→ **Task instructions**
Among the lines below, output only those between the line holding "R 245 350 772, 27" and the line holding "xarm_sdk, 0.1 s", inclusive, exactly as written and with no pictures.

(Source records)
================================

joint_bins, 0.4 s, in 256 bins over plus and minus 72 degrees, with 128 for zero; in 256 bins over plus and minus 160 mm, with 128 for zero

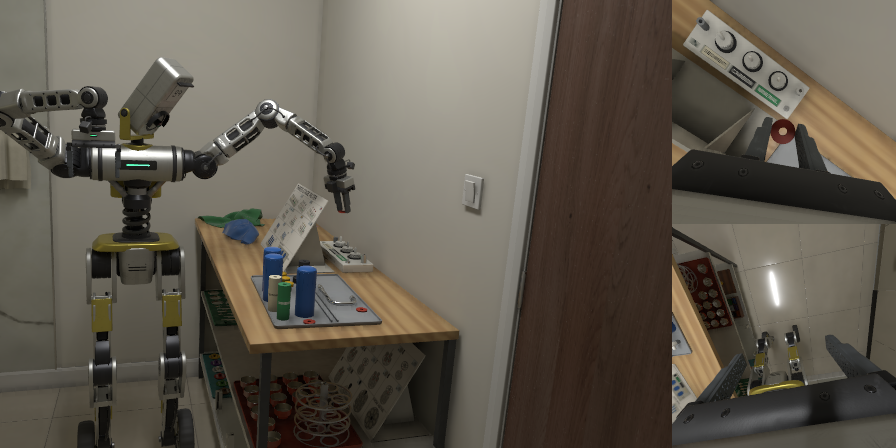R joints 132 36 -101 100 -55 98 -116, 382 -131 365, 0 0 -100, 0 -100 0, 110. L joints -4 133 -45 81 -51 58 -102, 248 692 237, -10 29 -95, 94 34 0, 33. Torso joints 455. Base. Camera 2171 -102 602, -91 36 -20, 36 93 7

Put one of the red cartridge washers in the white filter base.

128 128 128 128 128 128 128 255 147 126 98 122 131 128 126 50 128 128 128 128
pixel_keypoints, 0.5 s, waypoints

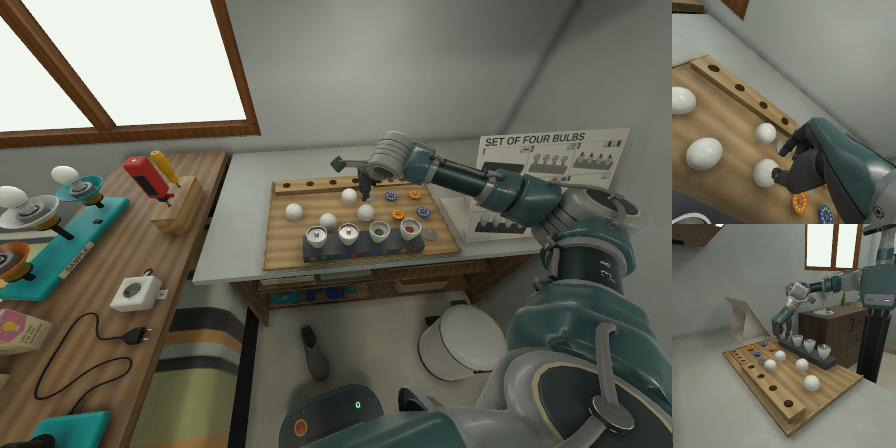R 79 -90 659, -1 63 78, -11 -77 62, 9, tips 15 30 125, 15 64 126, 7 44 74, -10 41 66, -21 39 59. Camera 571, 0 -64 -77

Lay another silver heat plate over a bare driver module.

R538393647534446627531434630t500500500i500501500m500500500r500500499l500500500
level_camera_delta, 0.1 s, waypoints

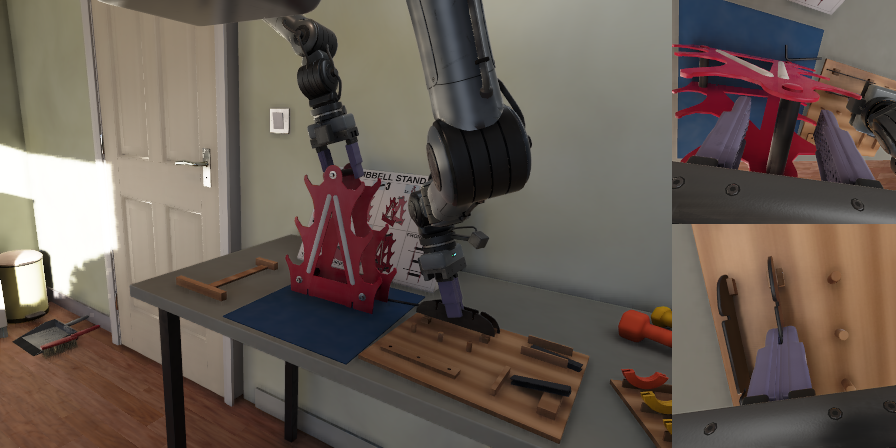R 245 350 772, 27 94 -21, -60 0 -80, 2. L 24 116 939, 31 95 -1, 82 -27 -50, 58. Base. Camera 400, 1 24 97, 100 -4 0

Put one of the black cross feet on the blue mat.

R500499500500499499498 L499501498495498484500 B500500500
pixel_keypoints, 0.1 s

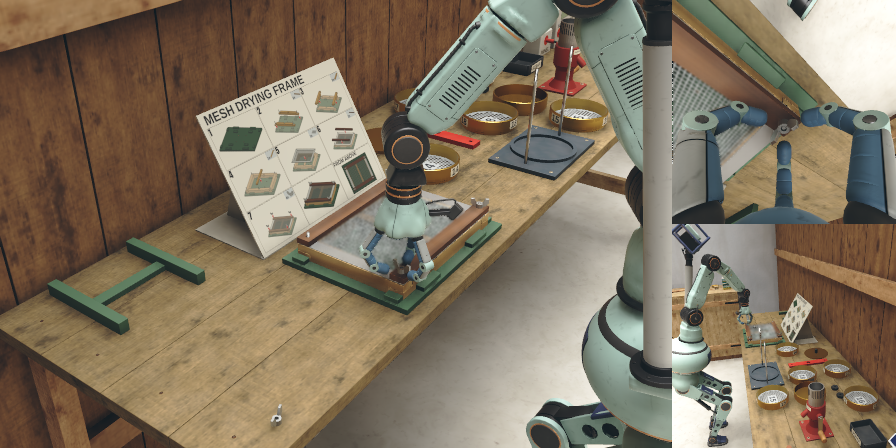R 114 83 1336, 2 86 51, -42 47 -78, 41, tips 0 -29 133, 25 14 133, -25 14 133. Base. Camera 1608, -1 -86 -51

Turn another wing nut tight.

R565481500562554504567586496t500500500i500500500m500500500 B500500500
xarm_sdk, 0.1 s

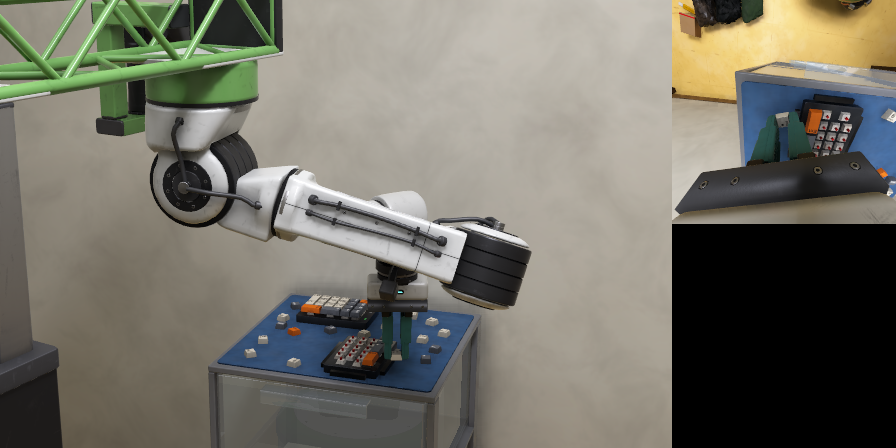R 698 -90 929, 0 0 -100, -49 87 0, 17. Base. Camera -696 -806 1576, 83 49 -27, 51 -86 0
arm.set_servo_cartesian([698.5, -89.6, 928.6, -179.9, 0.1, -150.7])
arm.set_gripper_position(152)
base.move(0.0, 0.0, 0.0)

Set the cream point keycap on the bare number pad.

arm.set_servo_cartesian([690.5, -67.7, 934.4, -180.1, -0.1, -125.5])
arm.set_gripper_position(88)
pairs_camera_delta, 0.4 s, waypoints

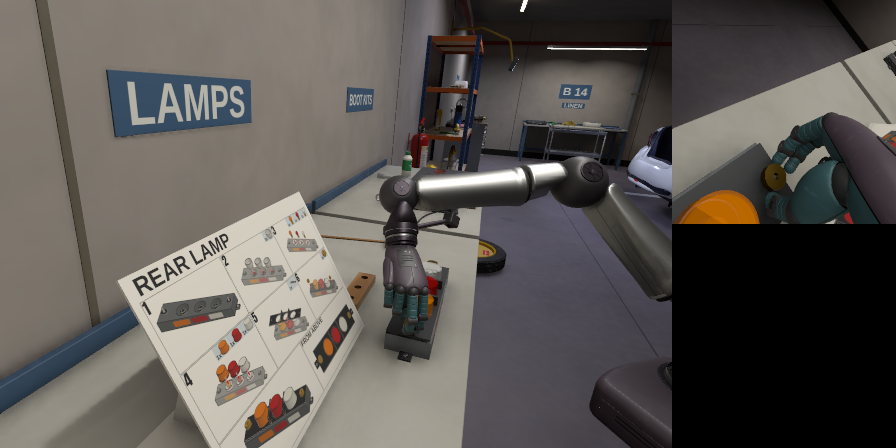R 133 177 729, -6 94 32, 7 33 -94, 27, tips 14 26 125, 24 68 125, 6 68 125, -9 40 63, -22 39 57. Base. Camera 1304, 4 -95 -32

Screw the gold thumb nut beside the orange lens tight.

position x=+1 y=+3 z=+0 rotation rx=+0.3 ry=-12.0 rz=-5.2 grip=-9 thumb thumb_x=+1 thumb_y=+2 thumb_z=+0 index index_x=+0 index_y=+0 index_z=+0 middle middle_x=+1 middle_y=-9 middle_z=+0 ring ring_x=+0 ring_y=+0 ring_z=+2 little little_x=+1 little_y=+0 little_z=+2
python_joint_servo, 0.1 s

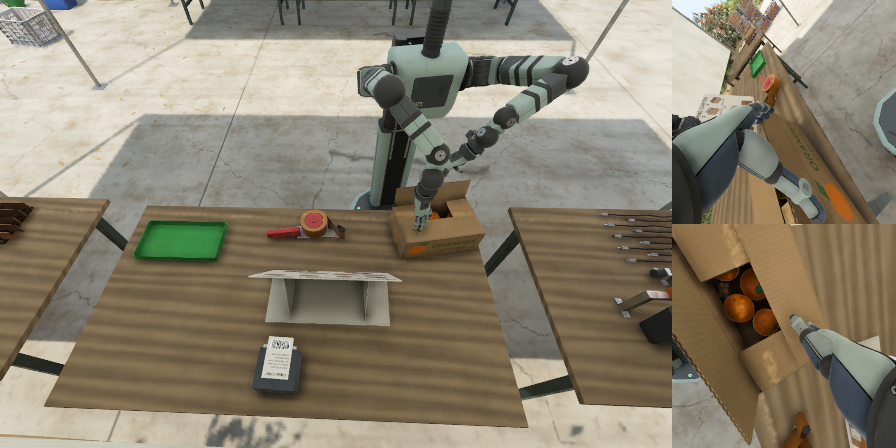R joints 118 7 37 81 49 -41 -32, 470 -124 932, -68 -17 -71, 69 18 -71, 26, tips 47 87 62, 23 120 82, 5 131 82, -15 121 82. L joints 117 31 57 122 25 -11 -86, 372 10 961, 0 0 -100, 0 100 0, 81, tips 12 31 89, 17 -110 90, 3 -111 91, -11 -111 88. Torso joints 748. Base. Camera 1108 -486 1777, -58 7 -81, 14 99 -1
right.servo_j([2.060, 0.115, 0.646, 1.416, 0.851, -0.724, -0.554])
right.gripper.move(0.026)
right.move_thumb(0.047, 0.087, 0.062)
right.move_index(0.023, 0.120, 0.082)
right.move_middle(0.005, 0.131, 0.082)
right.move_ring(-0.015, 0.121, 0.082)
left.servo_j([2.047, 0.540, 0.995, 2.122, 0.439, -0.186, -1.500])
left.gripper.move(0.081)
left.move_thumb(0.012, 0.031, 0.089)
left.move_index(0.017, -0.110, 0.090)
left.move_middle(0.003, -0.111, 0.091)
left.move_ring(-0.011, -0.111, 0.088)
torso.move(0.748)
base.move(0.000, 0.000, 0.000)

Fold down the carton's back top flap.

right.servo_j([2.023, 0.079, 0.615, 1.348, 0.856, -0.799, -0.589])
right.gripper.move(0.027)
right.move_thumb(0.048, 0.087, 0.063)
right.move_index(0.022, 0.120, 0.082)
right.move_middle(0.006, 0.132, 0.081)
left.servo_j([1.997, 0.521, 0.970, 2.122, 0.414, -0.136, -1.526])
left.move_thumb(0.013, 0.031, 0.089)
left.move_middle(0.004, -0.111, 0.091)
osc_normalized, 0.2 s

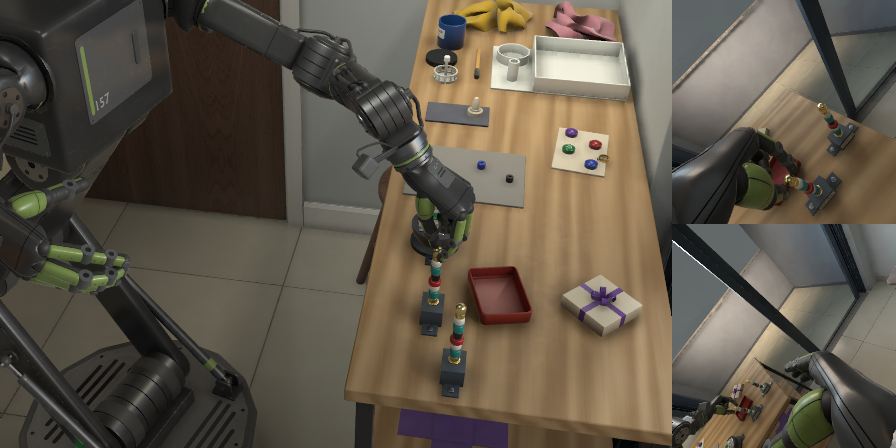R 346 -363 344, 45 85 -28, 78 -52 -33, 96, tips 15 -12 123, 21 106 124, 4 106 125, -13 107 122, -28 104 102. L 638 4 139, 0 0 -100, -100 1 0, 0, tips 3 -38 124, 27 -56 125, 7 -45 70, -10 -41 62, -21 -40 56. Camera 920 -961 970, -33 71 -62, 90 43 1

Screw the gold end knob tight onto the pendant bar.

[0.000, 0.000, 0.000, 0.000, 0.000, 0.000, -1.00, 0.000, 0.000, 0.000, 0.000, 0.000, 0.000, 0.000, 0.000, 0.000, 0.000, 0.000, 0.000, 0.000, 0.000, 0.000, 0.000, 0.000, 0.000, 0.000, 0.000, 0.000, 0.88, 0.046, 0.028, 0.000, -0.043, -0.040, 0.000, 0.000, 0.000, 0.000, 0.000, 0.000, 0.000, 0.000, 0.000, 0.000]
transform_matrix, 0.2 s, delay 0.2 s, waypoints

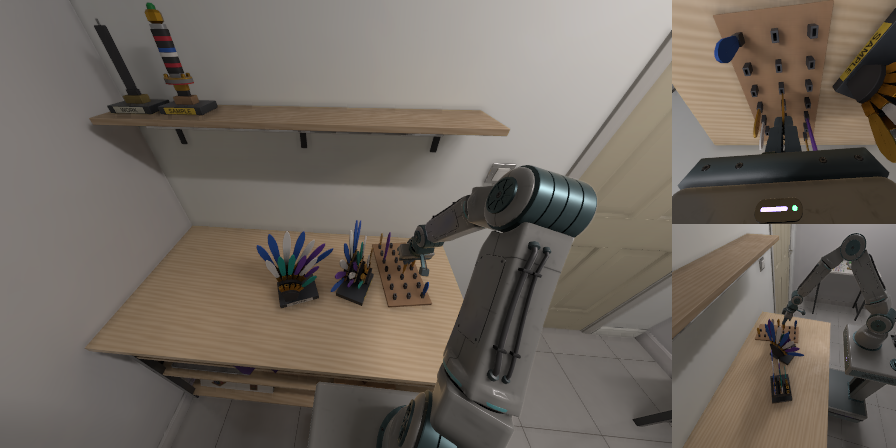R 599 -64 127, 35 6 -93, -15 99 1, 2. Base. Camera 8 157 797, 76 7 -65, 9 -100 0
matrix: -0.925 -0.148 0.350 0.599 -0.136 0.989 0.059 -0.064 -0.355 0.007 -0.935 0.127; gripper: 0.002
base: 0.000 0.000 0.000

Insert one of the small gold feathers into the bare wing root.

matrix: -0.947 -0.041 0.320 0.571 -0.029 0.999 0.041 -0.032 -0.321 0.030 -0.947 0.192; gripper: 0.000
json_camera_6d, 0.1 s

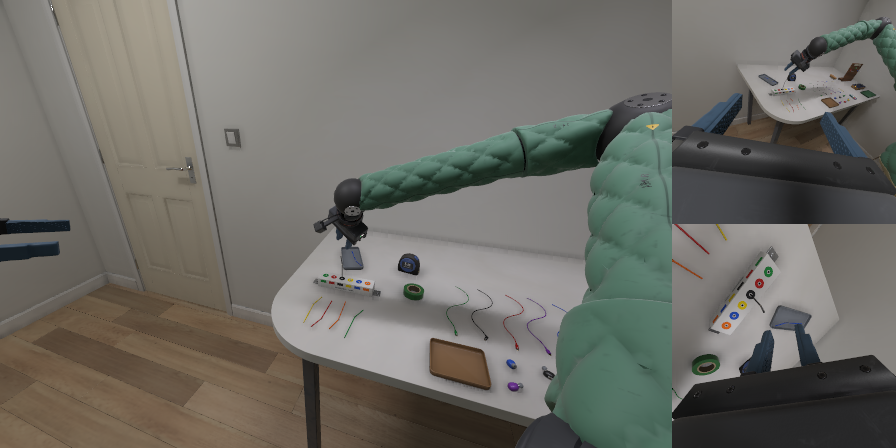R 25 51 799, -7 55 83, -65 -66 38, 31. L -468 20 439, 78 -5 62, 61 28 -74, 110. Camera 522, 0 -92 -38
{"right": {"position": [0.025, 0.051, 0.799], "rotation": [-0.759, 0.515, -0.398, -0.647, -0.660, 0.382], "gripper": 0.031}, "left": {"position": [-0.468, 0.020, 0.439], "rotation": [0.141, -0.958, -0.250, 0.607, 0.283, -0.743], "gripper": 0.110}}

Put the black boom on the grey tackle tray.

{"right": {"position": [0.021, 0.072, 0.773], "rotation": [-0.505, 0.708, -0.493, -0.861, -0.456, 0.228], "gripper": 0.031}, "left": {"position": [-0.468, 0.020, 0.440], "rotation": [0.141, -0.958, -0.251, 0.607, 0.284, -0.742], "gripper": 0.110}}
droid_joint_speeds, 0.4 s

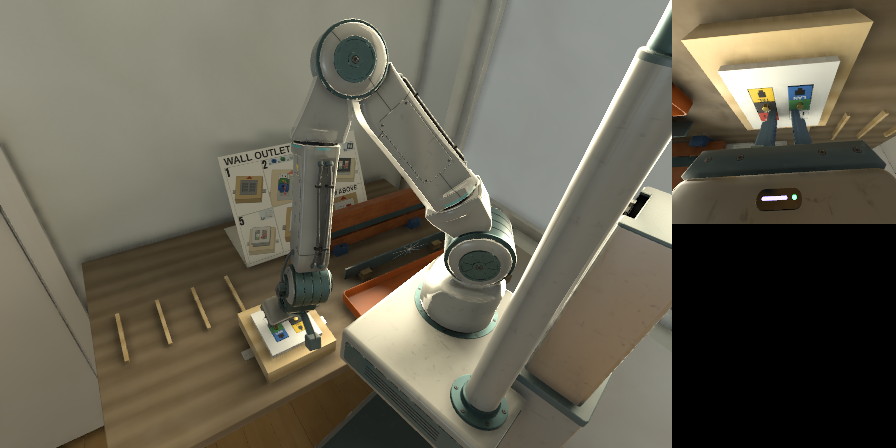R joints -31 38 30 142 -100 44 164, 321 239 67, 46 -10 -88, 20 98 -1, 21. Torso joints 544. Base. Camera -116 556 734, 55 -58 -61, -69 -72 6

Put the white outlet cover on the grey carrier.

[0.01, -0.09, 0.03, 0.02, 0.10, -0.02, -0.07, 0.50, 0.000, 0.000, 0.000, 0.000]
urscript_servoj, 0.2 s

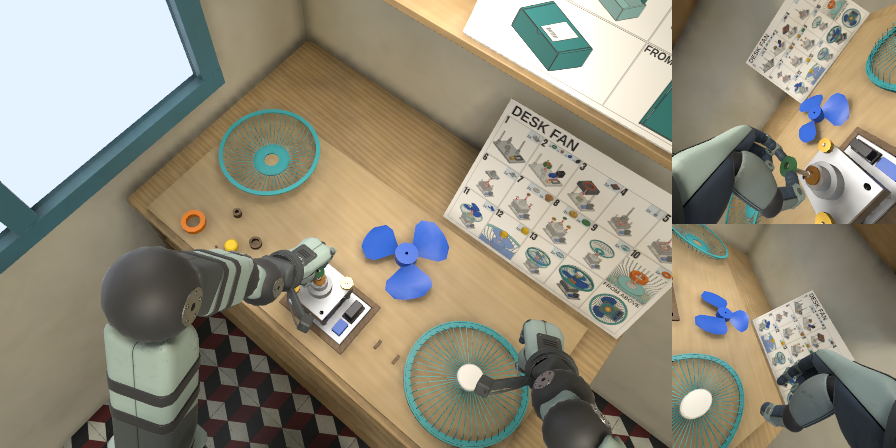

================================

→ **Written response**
R 245 350 772, 27 94 -21, -60 0 -80, 2. L 24 116 939, 31 95 -1, 82 -27 -50, 58. Base. Camera 400, 1 24 97, 100 -4 0

Put one of the black cross feet on the blue mat.

R500499500500499499498 L499501498495498484500 B500500500
pixel_keypoints, 0.1 s

R 114 83 1336, 2 86 51, -42 47 -78, 41, tips 0 -29 133, 25 14 133, -25 14 133. Base. Camera 1608, -1 -86 -51

Turn another wing nut tight.

R565481500562554504567586496t500500500i500500500m500500500 B500500500
xarm_sdk, 0.1 s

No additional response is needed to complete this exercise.